The strength of the present study is twofold. It is a prospective study in which the participants were not under the use of ocular hypotensive drugs, which could interfere with the results. In addition, the study has used swept-source OCT with automated segmentation for measurement of the choroid. This method can obtain operator-independent and objective measurements of thickness and volume OCT.

Fifty-six eyes of 28 healthy volunteers were studied. The authors found that the IOP increased from 14.9 ± 2.7 mmHg at baseline to a peak of 16.8 ± 3.0 mmHg 15 minutes after the WDT. After the WDT, peripapillary and macular choroidal thickness increased by a maximum of 5.7% and 4.3%, respectively.

The reason why the WDT increases IOP remains enigmatic

Choroidal volumes increased by 6.4% and 3.9%, respectively. There was no association between change in IOP and peripapillary or macular choroidal thickness.

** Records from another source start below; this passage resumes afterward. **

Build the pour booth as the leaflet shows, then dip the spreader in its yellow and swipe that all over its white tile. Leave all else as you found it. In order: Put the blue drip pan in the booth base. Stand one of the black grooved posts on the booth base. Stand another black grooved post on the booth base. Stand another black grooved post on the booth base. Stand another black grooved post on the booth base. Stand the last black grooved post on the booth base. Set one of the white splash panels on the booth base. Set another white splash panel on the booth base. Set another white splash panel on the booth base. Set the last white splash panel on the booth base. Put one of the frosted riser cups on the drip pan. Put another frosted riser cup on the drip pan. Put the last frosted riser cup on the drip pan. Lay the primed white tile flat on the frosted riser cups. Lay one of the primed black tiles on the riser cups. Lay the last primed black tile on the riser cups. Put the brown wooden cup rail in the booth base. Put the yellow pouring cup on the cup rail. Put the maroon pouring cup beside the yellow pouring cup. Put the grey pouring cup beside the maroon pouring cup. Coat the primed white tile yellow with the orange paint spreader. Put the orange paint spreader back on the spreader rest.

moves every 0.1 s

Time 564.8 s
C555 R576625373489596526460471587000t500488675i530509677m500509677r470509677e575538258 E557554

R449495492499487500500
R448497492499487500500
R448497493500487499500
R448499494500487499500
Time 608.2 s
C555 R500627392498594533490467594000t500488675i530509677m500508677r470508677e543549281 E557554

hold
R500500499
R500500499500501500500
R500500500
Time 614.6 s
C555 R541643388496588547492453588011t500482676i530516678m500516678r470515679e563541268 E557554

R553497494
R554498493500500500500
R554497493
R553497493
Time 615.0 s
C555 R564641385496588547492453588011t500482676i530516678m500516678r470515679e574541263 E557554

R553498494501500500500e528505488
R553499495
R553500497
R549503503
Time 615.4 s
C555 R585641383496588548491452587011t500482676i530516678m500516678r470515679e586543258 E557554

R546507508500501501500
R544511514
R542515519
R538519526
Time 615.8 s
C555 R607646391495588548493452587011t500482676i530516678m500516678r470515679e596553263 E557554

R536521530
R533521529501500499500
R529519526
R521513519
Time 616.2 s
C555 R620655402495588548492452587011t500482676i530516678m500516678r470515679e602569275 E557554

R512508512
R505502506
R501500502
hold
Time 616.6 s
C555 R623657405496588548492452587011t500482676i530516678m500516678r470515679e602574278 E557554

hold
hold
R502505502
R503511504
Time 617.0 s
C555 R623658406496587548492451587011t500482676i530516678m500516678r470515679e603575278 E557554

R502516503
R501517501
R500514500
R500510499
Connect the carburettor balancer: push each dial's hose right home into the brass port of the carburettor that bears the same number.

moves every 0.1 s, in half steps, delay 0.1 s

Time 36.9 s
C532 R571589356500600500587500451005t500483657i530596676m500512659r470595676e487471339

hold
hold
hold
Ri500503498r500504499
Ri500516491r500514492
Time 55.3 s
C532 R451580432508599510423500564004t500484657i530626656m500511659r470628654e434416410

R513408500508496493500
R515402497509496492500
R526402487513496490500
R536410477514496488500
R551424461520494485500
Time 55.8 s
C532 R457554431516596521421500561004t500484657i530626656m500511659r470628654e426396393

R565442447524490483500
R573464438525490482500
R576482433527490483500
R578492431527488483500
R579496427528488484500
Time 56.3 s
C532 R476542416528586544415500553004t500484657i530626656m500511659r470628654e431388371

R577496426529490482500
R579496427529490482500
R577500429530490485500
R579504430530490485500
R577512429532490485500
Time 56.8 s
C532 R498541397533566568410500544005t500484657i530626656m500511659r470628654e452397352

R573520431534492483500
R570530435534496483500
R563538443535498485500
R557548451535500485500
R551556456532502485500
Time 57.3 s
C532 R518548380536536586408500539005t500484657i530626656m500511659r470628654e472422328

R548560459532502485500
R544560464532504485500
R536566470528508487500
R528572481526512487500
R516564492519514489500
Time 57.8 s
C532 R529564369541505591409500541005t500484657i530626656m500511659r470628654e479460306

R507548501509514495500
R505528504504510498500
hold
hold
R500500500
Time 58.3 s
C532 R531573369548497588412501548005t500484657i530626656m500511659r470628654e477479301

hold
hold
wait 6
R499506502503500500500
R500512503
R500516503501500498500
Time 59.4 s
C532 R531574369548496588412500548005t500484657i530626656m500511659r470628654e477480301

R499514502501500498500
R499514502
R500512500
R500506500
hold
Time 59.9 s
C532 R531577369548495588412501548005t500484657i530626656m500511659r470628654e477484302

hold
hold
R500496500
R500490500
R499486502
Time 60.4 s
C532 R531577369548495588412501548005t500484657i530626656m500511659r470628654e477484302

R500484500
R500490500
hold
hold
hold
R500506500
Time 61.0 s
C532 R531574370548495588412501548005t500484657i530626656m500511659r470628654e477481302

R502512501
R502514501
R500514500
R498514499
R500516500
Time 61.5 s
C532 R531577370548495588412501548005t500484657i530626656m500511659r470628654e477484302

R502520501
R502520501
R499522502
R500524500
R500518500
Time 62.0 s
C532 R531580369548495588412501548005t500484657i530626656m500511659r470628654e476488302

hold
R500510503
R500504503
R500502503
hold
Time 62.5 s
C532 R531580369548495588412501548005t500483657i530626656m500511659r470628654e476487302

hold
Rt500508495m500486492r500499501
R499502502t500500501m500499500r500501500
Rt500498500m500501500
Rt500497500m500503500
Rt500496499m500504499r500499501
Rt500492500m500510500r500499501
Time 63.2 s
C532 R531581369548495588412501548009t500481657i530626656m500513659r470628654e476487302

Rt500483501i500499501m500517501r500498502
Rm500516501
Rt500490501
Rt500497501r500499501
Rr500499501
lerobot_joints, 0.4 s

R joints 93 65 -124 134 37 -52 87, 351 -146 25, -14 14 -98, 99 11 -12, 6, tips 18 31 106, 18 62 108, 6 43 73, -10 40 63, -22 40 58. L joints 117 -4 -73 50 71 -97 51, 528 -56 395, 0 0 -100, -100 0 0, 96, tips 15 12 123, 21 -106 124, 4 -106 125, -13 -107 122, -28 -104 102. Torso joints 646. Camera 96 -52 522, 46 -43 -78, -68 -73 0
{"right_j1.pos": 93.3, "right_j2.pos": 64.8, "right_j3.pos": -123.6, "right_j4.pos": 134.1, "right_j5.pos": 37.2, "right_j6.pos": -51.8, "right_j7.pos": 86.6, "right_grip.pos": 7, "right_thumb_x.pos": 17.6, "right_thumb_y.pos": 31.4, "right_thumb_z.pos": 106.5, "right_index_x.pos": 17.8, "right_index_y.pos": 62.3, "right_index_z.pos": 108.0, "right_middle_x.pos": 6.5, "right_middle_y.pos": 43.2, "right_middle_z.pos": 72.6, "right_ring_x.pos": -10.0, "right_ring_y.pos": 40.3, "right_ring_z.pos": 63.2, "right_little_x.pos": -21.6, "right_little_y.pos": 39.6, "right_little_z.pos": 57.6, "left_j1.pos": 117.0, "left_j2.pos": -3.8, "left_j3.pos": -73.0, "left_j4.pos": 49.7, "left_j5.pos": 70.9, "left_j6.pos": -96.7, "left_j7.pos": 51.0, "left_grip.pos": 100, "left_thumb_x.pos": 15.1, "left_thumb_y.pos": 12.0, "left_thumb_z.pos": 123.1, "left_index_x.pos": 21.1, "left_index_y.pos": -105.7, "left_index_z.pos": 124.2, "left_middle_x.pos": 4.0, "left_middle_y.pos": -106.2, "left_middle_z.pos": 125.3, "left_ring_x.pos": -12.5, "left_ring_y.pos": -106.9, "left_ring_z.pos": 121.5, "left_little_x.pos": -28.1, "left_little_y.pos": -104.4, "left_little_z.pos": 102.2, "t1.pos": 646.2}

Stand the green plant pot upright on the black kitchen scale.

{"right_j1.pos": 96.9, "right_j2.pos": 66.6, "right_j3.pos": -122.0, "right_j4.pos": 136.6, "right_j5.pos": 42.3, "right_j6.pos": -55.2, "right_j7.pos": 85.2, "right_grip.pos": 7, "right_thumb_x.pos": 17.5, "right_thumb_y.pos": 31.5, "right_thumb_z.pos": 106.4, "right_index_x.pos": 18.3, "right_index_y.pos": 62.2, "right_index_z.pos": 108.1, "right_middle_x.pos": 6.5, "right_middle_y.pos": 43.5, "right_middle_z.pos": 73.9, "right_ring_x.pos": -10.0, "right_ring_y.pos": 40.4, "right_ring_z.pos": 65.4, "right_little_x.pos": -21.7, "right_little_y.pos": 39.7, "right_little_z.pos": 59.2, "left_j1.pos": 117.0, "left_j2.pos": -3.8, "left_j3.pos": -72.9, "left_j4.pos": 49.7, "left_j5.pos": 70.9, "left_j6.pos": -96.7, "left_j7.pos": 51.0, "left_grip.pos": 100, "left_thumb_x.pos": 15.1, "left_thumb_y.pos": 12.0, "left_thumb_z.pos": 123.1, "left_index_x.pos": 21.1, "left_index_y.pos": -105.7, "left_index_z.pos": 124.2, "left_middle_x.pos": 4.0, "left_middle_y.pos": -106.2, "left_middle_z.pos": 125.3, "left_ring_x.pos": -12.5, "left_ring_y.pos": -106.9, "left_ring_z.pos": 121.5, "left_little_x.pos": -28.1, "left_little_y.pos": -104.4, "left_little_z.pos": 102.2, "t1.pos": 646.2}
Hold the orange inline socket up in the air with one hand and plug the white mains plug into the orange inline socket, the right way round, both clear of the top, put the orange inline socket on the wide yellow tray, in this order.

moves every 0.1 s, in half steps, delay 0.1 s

The authors concluded that there is a significant increase in choroidal thickness and volume observed after the WDT in healthy subjects. However, this phenomenon was of a small magnitude and it is unlikely to explain the WDT-related increase in IOP. The reason why the WDT increases IOP remains enigmatic. One hypothesis that remains to be confirmed is that the IOP elevation during the test may be caused by an increase in episcleral venous pressure.

In summary, the authors should be congratulated for this welldesigned study that helps clarify the mechanism of IOP rise after water ingestion.